至于最贵的价值1000交易点钻石棍,有两人半高,半抱粗细,拿来做广场的华表都绰绰有余。
即便萧菡现在只是个身价5交易点的穷鬼,买不起这钻石棒,但还是忍不住倒抽口气。
就是最便宜的一根钻石棒,拿到地球也绝对是无价之宝,把十个萧家卖掉都换不来。
萧菡忍不住把目光移到正一副父慈子孝的萧正阳和萧德清两个身上,萧正阳的那个钻石矿跟这个一比,就像苍蝇腿和整只大象的区别。
萧菡的心情变的无比平静,再也不起一点涟漪,这是六年来她参加家族聚会时,心情最祥和的一刻。
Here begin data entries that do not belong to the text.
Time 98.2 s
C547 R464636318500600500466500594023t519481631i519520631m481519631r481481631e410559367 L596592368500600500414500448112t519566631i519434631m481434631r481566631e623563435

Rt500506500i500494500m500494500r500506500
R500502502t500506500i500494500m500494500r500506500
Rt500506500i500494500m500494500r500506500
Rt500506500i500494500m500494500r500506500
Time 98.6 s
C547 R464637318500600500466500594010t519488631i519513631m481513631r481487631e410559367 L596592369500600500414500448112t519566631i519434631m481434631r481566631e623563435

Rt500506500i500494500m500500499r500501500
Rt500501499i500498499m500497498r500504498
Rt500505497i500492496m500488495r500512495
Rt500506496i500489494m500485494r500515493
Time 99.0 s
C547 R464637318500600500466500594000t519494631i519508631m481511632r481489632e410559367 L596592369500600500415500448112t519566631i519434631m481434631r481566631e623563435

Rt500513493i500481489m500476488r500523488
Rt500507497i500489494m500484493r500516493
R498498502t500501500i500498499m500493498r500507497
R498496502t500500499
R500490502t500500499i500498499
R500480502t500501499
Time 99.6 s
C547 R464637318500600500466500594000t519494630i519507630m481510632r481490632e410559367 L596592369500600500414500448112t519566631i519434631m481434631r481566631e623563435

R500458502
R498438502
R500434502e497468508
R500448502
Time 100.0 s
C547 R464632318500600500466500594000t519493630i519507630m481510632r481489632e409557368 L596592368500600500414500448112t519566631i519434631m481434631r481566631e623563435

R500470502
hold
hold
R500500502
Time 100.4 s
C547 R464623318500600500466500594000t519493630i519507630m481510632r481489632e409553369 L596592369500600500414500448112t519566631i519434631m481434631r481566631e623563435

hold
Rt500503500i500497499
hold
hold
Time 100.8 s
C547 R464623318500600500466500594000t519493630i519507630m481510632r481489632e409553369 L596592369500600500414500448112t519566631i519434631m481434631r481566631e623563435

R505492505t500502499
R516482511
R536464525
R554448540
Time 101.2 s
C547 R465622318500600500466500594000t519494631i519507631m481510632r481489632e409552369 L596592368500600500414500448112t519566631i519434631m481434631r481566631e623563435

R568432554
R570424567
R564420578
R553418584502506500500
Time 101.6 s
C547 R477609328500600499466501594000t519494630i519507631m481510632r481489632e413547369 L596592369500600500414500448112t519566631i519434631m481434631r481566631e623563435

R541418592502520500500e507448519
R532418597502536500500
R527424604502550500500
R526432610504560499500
也许萧家的人只会以有用没用、能不能赚钱来衡量人的价值,但是萧菡已经无所谓了。
之后的唱礼每个都是既吉祥如意,又对萧氏有利的。萧德清脸上的笑容一直都没有消褪过。
很快,萧菡上面一辈的礼物唱完了,开始她这一辈。
“大房长孙萧紫英,贺!新疆私酿两坛。”
只见萧紫英站了起来,她今天身了件鹅黄迎春的樱色旗袍,一米七五的个子,长手长脚,姿态优雅,加上清秀不俗的容貌,更显得超然出尘。萧紫英抿嘴挂笑,带着撒娇的姿态,对萧德清说着:“爷爷,我这点小小的礼物,还请您不要嫌弃。”
“哪能嫌弃。紫英,这次新疆作乱,是你把老首长救了出来,又一手指挥平叛,把国际通缉的萨克森恐怖组织主要高层一网打尽,这两坛酒,就是本地人送你的礼物吧!你是民族英雄,也是我们萧家的骄傲啊!对了,你的军衔,现在已经是大校了吧!我这个做爷爷的,还要恭喜你。”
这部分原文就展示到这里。